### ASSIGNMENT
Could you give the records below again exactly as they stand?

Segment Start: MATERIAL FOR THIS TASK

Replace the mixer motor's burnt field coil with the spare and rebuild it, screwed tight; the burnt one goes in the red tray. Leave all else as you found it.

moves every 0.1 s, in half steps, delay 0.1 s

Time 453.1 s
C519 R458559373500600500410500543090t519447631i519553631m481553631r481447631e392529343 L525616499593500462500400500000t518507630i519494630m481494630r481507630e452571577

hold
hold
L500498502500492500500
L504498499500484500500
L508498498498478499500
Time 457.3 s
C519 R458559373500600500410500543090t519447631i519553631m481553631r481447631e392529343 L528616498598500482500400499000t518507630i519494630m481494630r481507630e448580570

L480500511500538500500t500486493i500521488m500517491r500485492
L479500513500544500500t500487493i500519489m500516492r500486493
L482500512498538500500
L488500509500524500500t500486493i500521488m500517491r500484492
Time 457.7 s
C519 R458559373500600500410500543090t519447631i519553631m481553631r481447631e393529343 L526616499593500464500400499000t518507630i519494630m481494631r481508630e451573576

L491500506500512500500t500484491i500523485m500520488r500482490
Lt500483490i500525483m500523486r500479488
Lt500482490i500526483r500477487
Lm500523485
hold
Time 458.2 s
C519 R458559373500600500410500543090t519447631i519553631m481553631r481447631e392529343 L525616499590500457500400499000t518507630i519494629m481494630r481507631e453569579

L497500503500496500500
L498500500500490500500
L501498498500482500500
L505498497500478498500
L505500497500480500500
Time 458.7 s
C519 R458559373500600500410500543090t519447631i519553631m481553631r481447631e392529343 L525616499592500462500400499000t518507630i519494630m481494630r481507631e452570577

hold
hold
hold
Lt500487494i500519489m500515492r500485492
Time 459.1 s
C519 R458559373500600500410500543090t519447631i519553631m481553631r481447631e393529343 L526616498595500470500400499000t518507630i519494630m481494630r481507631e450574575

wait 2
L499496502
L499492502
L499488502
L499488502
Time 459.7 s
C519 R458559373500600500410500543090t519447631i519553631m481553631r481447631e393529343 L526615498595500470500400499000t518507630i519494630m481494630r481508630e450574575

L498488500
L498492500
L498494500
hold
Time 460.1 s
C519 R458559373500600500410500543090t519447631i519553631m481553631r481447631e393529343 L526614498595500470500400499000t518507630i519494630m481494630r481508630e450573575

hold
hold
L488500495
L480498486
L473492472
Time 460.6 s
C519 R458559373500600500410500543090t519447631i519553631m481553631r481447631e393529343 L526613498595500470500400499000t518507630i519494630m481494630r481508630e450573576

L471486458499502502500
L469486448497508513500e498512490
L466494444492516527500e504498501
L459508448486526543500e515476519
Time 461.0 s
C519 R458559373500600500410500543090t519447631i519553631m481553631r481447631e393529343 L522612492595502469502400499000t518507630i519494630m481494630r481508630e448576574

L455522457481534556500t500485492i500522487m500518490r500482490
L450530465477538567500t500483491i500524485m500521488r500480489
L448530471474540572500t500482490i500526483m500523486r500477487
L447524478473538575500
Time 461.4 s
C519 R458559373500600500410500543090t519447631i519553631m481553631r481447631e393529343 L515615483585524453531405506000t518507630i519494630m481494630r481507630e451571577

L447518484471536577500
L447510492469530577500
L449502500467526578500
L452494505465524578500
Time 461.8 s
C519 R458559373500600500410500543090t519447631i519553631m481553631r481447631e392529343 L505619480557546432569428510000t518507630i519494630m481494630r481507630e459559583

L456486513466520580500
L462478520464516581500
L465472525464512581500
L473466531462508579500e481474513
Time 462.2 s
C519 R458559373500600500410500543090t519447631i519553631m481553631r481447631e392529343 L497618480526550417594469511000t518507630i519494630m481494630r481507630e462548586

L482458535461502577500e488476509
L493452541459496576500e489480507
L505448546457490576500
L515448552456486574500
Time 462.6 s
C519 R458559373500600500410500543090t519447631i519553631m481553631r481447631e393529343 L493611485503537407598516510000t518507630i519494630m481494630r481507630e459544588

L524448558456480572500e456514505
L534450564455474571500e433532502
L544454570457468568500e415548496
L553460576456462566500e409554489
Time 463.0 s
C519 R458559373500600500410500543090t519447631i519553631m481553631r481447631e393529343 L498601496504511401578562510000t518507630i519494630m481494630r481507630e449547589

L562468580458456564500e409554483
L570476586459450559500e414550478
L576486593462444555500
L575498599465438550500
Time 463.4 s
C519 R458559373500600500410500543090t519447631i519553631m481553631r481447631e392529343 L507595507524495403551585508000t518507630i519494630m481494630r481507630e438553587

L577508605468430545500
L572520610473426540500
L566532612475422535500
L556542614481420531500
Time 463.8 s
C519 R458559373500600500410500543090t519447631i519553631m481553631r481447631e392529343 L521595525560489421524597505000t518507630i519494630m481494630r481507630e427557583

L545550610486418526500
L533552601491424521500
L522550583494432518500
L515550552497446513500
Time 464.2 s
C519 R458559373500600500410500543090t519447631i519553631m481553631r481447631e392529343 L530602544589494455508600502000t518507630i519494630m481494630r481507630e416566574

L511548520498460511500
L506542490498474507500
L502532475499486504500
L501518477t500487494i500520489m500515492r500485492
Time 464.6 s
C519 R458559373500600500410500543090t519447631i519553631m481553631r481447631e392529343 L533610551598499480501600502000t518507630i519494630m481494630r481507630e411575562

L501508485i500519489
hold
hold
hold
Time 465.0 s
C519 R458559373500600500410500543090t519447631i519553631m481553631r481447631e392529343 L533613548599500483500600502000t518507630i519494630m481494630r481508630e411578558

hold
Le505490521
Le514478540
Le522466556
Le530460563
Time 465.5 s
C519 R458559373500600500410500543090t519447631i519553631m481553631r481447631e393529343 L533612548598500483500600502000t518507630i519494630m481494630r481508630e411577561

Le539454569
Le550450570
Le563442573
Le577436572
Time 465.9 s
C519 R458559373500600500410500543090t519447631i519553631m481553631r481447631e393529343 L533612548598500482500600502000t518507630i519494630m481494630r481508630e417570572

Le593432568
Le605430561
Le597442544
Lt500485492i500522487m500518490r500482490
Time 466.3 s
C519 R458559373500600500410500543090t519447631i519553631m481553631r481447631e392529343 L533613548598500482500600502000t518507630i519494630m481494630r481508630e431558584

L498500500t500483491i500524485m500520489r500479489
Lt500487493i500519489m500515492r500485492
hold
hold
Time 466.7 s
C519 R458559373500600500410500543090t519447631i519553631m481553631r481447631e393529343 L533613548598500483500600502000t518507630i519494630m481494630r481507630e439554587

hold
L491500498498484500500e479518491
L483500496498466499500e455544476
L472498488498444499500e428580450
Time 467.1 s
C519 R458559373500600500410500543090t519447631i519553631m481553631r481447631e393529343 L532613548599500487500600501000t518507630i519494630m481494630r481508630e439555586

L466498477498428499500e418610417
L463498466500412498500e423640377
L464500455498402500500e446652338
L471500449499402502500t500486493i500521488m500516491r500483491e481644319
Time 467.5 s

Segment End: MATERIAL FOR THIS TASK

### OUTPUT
Replace the mixer motor's burnt field coil with the spare and rebuild it, screwed tight; the burnt one goes in the red tray. Leave all else as you found it.

moves every 0.1 s, in half steps, delay 0.1 s

Time 453.1 s
C519 R458559373500600500410500543090t519447631i519553631m481553631r481447631e392529343 L525616499593500462500400500000t518507630i519494630m481494630r481507630e452571577

hold
hold
L500498502500492500500
L504498499500484500500
L508498498498478499500
Time 457.3 s
C519 R458559373500600500410500543090t519447631i519553631m481553631r481447631e392529343 L528616498598500482500400499000t518507630i519494630m481494630r481507630e448580570

L480500511500538500500t500486493i500521488m500517491r500485492
L479500513500544500500t500487493i500519489m500516492r500486493
L482500512498538500500
L488500509500524500500t500486493i500521488m500517491r500484492
Time 457.7 s
C519 R458559373500600500410500543090t519447631i519553631m481553631r481447631e393529343 L526616499593500464500400499000t518507630i519494630m481494631r481508630e451573576

L491500506500512500500t500484491i500523485m500520488r500482490
Lt500483490i500525483m500523486r500479488
Lt500482490i500526483r500477487
Lm500523485
hold
Time 458.2 s
C519 R458559373500600500410500543090t519447631i519553631m481553631r481447631e392529343 L525616499590500457500400499000t518507630i519494629m481494630r481507631e453569579

L497500503500496500500
L498500500500490500500
L501498498500482500500
L505498497500478498500
L505500497500480500500
Time 458.7 s
C519 R458559373500600500410500543090t519447631i519553631m481553631r481447631e392529343 L525616499592500462500400499000t518507630i519494630m481494630r481507631e452570577

hold
hold
hold
Lt500487494i500519489m500515492r500485492
Time 459.1 s
C519 R458559373500600500410500543090t519447631i519553631m481553631r481447631e393529343 L526616498595500470500400499000t518507630i519494630m481494630r481507631e450574575

wait 2
L499496502
L499492502
L499488502
L499488502
Time 459.7 s
C519 R458559373500600500410500543090t519447631i519553631m481553631r481447631e393529343 L526615498595500470500400499000t518507630i519494630m481494630r481508630e450574575

L498488500
L498492500
L498494500
hold
Time 460.1 s
C519 R458559373500600500410500543090t519447631i519553631m481553631r481447631e393529343 L526614498595500470500400499000t518507630i519494630m481494630r481508630e450573575

hold
hold
L488500495
L480498486
L473492472
Time 460.6 s
C519 R458559373500600500410500543090t519447631i519553631m481553631r481447631e393529343 L526613498595500470500400499000t518507630i519494630m481494630r481508630e450573576

L471486458499502502500
L469486448497508513500e498512490
L466494444492516527500e504498501
L459508448486526543500e515476519
Time 461.0 s
C519 R458559373500600500410500543090t519447631i519553631m481553631r481447631e393529343 L522612492595502469502400499000t518507630i519494630m481494630r481508630e448576574

L455522457481534556500t500485492i500522487m500518490r500482490
L450530465477538567500t500483491i500524485m500521488r500480489
L448530471474540572500t500482490i500526483m500523486r500477487
L447524478473538575500
Time 461.4 s
C519 R458559373500600500410500543090t519447631i519553631m481553631r481447631e393529343 L515615483585524453531405506000t518507630i519494630m481494630r481507630e451571577

L447518484471536577500
L447510492469530577500
L449502500467526578500
L452494505465524578500
Time 461.8 s
C519 R458559373500600500410500543090t519447631i519553631m481553631r481447631e392529343 L505619480557546432569428510000t518507630i519494630m481494630r481507630e459559583

L456486513466520580500
L462478520464516581500
L465472525464512581500
L473466531462508579500e481474513
Time 462.2 s
C519 R458559373500600500410500543090t519447631i519553631m481553631r481447631e392529343 L497618480526550417594469511000t518507630i519494630m481494630r481507630e462548586

L482458535461502577500e488476509
L493452541459496576500e489480507
L505448546457490576500
L515448552456486574500
Time 462.6 s
C519 R458559373500600500410500543090t519447631i519553631m481553631r481447631e393529343 L493611485503537407598516510000t518507630i519494630m481494630r481507630e459544588

L524448558456480572500e456514505
L534450564455474571500e433532502
L544454570457468568500e415548496
L553460576456462566500e409554489
Time 463.0 s
C519 R458559373500600500410500543090t519447631i519553631m481553631r481447631e393529343 L498601496504511401578562510000t518507630i519494630m481494630r481507630e449547589

L562468580458456564500e409554483
L570476586459450559500e414550478
L576486593462444555500
L575498599465438550500
Time 463.4 s
C519 R458559373500600500410500543090t519447631i519553631m481553631r481447631e392529343 L507595507524495403551585508000t518507630i519494630m481494630r481507630e438553587

L577508605468430545500
L572520610473426540500
L566532612475422535500
L556542614481420531500
Time 463.8 s
C519 R458559373500600500410500543090t519447631i519553631m481553631r481447631e392529343 L521595525560489421524597505000t518507630i519494630m481494630r481507630e427557583

L545550610486418526500
L533552601491424521500
L522550583494432518500
L515550552497446513500
Time 464.2 s
C519 R458559373500600500410500543090t519447631i519553631m481553631r481447631e392529343 L530602544589494455508600502000t518507630i519494630m481494630r481507630e416566574

L511548520498460511500
L506542490498474507500
L502532475499486504500
L501518477t500487494i500520489m500515492r500485492
Time 464.6 s
C519 R458559373500600500410500543090t519447631i519553631m481553631r481447631e392529343 L533610551598499480501600502000t518507630i519494630m481494630r481507630e411575562

L501508485i500519489
hold
hold
hold
Time 465.0 s
C519 R458559373500600500410500543090t519447631i519553631m481553631r481447631e392529343 L533613548599500483500600502000t518507630i519494630m481494630r481508630e411578558

hold
Le505490521
Le514478540
Le522466556
Le530460563
Time 465.5 s
C519 R458559373500600500410500543090t519447631i519553631m481553631r481447631e393529343 L533612548598500483500600502000t518507630i519494630m481494630r481508630e411577561

Le539454569
Le550450570
Le563442573
Le577436572
Time 465.9 s
C519 R458559373500600500410500543090t519447631i519553631m481553631r481447631e393529343 L533612548598500482500600502000t518507630i519494630m481494630r481508630e417570572

Le593432568
Le605430561
Le597442544
Lt500485492i500522487m500518490r500482490
Time 466.3 s
C519 R458559373500600500410500543090t519447631i519553631m481553631r481447631e392529343 L533613548598500482500600502000t518507630i519494630m481494630r481508630e431558584

L498500500t500483491i500524485m500520489r500479489
Lt500487493i500519489m500515492r500485492
hold
hold
Time 466.7 s
C519 R458559373500600500410500543090t519447631i519553631m481553631r481447631e393529343 L533613548598500483500600502000t518507630i519494630m481494630r481507630e439554587

hold
L491500498498484500500e479518491
L483500496498466499500e455544476
L472498488498444499500e428580450
Time 467.1 s
C519 R458559373500600500410500543090t519447631i519553631m481553631r481447631e393529343 L532613548599500487500600501000t518507630i519494630m481494630r481508630e439555586

L466498477498428499500e418610417
L463498466500412498500e423640377
L464500455498402500500e446652338
L471500449499402502500t500486493i500521488m500516491r500483491e481644319
Time 467.5 s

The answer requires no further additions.